O meu olhar sobre#2#rosto de um idoso

De olhar cansado pelos anos onde já não há lugar para as letras, a visão a falhar saída de uns olhos quase escondidos pelo sulco das rugas que os envolvem, existe uma serenidade que não foi roubada pelos anos de trabalho árduo. Um rosto outrora, robusto e queimado pelo sol, pelo frio e chuva encontra-se agora claro e flácido envolto numa rala cabeleira branca, também sinal de uma juventude que há muito o abandonou.

Segura a bengala que o ampara quando dá os seus pequenos passeios, porque as forças pujantes de outrora escasseiam agora mas, não obstante as dificuldades ele obriga-se a caminhar um pouco todos os dias, segue as recomendações do médico, diz que é bom para o coração e para os movimentos dos ossos e músculos. Os seus passeios são curtos mas o suficiente para que não perca mobilidade.

Sente uma saudade atroz do tempo em que trabalhava de sol a sol, de mexer na terra, da faina do tractor, de arrancar da terra o produto da sementeira, sente saudade de sentir a roupa molhada pela chuva, e do calor abrasador do verão, do cantar dos pássaros e dos passos que o levavam às terras.

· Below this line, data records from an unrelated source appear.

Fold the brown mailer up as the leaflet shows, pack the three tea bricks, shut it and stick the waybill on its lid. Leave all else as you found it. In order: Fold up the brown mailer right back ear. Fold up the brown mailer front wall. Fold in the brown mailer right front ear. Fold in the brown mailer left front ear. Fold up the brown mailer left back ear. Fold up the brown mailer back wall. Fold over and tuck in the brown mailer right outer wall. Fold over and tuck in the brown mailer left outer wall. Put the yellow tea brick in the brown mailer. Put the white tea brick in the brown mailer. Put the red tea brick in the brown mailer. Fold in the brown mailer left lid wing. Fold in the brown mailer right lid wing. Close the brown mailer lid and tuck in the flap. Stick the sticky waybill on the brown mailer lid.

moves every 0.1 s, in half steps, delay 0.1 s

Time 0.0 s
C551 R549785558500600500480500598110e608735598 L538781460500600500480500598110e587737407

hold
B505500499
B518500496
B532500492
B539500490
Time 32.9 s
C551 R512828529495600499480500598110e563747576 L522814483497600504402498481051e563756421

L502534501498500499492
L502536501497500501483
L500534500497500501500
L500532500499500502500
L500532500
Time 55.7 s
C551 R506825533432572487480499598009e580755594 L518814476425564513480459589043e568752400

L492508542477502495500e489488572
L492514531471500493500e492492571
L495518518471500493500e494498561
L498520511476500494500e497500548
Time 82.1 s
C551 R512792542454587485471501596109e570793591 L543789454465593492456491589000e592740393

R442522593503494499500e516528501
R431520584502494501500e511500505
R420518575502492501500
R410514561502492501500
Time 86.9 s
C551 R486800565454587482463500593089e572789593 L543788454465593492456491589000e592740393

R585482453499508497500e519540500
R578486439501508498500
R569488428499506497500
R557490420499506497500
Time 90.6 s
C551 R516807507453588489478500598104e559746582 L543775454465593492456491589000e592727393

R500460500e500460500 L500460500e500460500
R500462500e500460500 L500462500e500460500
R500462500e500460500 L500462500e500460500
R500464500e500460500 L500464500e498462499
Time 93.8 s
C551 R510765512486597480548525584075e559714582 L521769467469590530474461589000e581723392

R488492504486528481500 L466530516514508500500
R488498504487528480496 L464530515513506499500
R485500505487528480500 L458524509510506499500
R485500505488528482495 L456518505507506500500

Aos domingos ia à missa, nunca falhava antes da pandemia, gosta de lá ir, toda a sua vida foi, já não sabe se vai por devoção ou por hábito, é uma coisa que faz parte da sua vida. Agora não há, encara isso com alguma tristeza, diz o neto que se alguma vez voltar a ir tem que levar uma máscara, acha isso uma coisa estranha mas já se habituou a ver toda a gente de máscara...

Poucas são as coisas que o prendem à vida, já viveu muito, diz. A única coisa que lhe dá uma felicidade imensa, a mais importante do seu dia, é a visita dos seus filhos, conta os dias e as horas que faltam para eles chegarem, sabe exactamente quem vai  naquele dia e conta as mesmas histórias vezes sem conta, pequenos episódios da sua longa vida e lendas que ouviu contar. Agradece todos os dia a Deus pela sua vida e pede pela saúde da sua família.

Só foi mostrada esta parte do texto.